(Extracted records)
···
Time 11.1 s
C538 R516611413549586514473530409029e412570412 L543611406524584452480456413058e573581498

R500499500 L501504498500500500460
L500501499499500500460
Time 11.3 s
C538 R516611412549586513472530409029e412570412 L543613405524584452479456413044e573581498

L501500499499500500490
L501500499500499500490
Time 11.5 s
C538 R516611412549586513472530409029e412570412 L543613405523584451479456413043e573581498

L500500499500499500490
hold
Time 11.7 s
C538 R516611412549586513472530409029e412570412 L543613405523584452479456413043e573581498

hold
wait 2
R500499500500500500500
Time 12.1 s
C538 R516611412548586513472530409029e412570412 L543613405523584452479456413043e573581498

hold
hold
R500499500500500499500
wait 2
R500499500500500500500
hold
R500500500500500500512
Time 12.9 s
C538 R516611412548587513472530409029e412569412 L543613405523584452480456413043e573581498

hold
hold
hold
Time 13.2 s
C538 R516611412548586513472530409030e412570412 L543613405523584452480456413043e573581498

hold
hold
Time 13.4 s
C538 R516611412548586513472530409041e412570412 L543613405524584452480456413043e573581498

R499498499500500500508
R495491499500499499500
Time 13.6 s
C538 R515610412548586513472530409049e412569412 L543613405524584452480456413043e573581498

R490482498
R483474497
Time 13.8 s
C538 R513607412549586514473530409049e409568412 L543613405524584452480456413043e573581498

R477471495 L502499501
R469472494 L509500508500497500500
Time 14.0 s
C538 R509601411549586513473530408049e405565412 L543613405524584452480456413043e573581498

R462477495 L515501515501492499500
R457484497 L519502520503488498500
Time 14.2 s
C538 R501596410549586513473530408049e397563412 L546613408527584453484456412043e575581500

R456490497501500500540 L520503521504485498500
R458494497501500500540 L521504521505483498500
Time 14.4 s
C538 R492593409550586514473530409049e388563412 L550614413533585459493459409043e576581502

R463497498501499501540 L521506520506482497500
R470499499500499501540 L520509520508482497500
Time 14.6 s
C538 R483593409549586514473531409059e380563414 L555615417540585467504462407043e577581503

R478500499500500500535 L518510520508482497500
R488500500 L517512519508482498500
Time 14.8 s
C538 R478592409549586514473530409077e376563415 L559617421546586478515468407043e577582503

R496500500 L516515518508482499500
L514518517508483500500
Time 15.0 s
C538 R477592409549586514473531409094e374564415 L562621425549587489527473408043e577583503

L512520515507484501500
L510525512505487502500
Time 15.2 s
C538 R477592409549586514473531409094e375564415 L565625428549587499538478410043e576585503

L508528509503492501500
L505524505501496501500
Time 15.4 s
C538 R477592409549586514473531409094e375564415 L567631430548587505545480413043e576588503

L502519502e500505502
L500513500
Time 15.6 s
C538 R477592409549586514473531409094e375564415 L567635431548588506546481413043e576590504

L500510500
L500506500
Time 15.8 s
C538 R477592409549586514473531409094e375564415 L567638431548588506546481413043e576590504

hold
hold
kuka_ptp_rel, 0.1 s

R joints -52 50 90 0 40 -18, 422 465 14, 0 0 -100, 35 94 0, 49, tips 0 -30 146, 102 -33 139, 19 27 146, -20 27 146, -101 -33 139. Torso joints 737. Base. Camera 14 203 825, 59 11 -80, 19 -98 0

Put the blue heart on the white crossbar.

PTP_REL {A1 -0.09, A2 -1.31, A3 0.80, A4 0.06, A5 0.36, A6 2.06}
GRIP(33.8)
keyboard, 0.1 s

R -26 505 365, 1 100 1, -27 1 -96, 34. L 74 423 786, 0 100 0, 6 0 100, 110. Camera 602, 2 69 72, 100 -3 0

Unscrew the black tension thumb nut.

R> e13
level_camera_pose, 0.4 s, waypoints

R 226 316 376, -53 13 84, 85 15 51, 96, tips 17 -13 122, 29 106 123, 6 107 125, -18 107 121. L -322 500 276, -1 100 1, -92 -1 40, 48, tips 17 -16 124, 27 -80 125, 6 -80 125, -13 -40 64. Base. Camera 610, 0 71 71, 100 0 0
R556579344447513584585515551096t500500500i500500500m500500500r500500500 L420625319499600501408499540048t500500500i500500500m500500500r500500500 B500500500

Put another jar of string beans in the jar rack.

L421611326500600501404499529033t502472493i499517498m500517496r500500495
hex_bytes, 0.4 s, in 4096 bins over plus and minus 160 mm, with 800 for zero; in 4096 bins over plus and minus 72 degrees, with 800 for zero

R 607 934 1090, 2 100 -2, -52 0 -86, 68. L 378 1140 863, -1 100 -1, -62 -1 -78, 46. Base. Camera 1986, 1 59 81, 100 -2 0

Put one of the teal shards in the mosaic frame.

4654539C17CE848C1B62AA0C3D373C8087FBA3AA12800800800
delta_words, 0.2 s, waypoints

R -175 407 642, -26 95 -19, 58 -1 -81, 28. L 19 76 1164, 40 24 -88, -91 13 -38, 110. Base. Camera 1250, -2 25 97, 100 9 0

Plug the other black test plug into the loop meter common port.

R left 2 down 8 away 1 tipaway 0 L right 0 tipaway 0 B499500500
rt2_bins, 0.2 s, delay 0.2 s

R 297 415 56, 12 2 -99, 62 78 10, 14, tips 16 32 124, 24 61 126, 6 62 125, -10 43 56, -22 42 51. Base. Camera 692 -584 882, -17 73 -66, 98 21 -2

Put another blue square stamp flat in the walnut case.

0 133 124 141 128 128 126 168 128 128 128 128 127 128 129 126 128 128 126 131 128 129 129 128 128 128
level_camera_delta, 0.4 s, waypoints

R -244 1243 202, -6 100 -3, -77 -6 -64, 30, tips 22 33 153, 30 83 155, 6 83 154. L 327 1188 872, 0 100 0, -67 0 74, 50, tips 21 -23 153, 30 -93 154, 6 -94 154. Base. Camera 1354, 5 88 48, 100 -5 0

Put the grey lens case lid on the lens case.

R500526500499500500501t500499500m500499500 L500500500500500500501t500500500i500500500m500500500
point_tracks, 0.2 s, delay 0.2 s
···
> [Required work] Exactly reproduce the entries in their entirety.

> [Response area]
Time 11.1 s
C538 R516611413549586514473530409029e412570412 L543611406524584452480456413058e573581498

R500499500 L501504498500500500460
L500501499499500500460
Time 11.3 s
C538 R516611412549586513472530409029e412570412 L543613405524584452479456413044e573581498

L501500499499500500490
L501500499500499500490
Time 11.5 s
C538 R516611412549586513472530409029e412570412 L543613405523584451479456413043e573581498

L500500499500499500490
hold
Time 11.7 s
C538 R516611412549586513472530409029e412570412 L543613405523584452479456413043e573581498

hold
wait 2
R500499500500500500500
Time 12.1 s
C538 R516611412548586513472530409029e412570412 L543613405523584452479456413043e573581498

hold
hold
R500499500500500499500
wait 2
R500499500500500500500
hold
R500500500500500500512
Time 12.9 s
C538 R516611412548587513472530409029e412569412 L543613405523584452480456413043e573581498

hold
hold
hold
Time 13.2 s
C538 R516611412548586513472530409030e412570412 L543613405523584452480456413043e573581498

hold
hold
Time 13.4 s
C538 R516611412548586513472530409041e412570412 L543613405524584452480456413043e573581498

R499498499500500500508
R495491499500499499500
Time 13.6 s
C538 R515610412548586513472530409049e412569412 L543613405524584452480456413043e573581498

R490482498
R483474497
Time 13.8 s
C538 R513607412549586514473530409049e409568412 L543613405524584452480456413043e573581498

R477471495 L502499501
R469472494 L509500508500497500500
Time 14.0 s
C538 R509601411549586513473530408049e405565412 L543613405524584452480456413043e573581498

R462477495 L515501515501492499500
R457484497 L519502520503488498500
Time 14.2 s
C538 R501596410549586513473530408049e397563412 L546613408527584453484456412043e575581500

R456490497501500500540 L520503521504485498500
R458494497501500500540 L521504521505483498500
Time 14.4 s
C538 R492593409550586514473530409049e388563412 L550614413533585459493459409043e576581502

R463497498501499501540 L521506520506482497500
R470499499500499501540 L520509520508482497500
Time 14.6 s
C538 R483593409549586514473531409059e380563414 L555615417540585467504462407043e577581503

R478500499500500500535 L518510520508482497500
R488500500 L517512519508482498500
Time 14.8 s
C538 R478592409549586514473530409077e376563415 L559617421546586478515468407043e577582503

R496500500 L516515518508482499500
L514518517508483500500
Time 15.0 s
C538 R477592409549586514473531409094e374564415 L562621425549587489527473408043e577583503

L512520515507484501500
L510525512505487502500
Time 15.2 s
C538 R477592409549586514473531409094e375564415 L565625428549587499538478410043e576585503

L508528509503492501500
L505524505501496501500
Time 15.4 s
C538 R477592409549586514473531409094e375564415 L567631430548587505545480413043e576588503

L502519502e500505502
L500513500
Time 15.6 s
C538 R477592409549586514473531409094e375564415 L567635431548588506546481413043e576590504

L500510500
L500506500
Time 15.8 s
C538 R477592409549586514473531409094e375564415 L567638431548588506546481413043e576590504

hold
hold
kuka_ptp_rel, 0.1 s

R joints -52 50 90 0 40 -18, 422 465 14, 0 0 -100, 35 94 0, 49, tips 0 -30 146, 102 -33 139, 19 27 146, -20 27 146, -101 -33 139. Torso joints 737. Base. Camera 14 203 825, 59 11 -80, 19 -98 0

Put the blue heart on the white crossbar.

PTP_REL {A1 -0.09, A2 -1.31, A3 0.80, A4 0.06, A5 0.36, A6 2.06}
GRIP(33.8)
keyboard, 0.1 s

R -26 505 365, 1 100 1, -27 1 -96, 34. L 74 423 786, 0 100 0, 6 0 100, 110. Camera 602, 2 69 72, 100 -3 0

Unscrew the black tension thumb nut.

R> e13
level_camera_pose, 0.4 s, waypoints

R 226 316 376, -53 13 84, 85 15 51, 96, tips 17 -13 122, 29 106 123, 6 107 125, -18 107 121. L -322 500 276, -1 100 1, -92 -1 40, 48, tips 17 -16 124, 27 -80 125, 6 -80 125, -13 -40 64. Base. Camera 610, 0 71 71, 100 0 0
R556579344447513584585515551096t500500500i500500500m500500500r500500500 L420625319499600501408499540048t500500500i500500500m500500500r500500500 B500500500

Put another jar of string beans in the jar rack.

L421611326500600501404499529033t502472493i499517498m500517496r500500495
hex_bytes, 0.4 s, in 4096 bins over plus and minus 160 mm, with 800 for zero; in 4096 bins over plus and minus 72 degrees, with 800 for zero

R 607 934 1090, 2 100 -2, -52 0 -86, 68. L 378 1140 863, -1 100 -1, -62 -1 -78, 46. Base. Camera 1986, 1 59 81, 100 -2 0

Put one of the teal shards in the mosaic frame.

4654539C17CE848C1B62AA0C3D373C8087FBA3AA12800800800
delta_words, 0.2 s, waypoints

R -175 407 642, -26 95 -19, 58 -1 -81, 28. L 19 76 1164, 40 24 -88, -91 13 -38, 110. Base. Camera 1250, -2 25 97, 100 9 0

Plug the other black test plug into the loop meter common port.

R left 2 down 8 away 1 tipaway 0 L right 0 tipaway 0 B499500500
rt2_bins, 0.2 s, delay 0.2 s

R 297 415 56, 12 2 -99, 62 78 10, 14, tips 16 32 124, 24 61 126, 6 62 125, -10 43 56, -22 42 51. Base. Camera 692 -584 882, -17 73 -66, 98 21 -2

Put another blue square stamp flat in the walnut case.

0 133 124 141 128 128 126 168 128 128 128 128 127 128 129 126 128 128 126 131 128 129 129 128 128 128
level_camera_delta, 0.4 s, waypoints

R -244 1243 202, -6 100 -3, -77 -6 -64, 30, tips 22 33 153, 30 83 155, 6 83 154. L 327 1188 872, 0 100 0, -67 0 74, 50, tips 21 -23 153, 30 -93 154, 6 -94 154. Base. Camera 1354, 5 88 48, 100 -5 0

Put the grey lens case lid on the lens case.

R500526500499500500501t500499500m500499500 L500500500500500500501t500500500i500500500m500500500
point_tracks, 0.2 s, delay 0.2 s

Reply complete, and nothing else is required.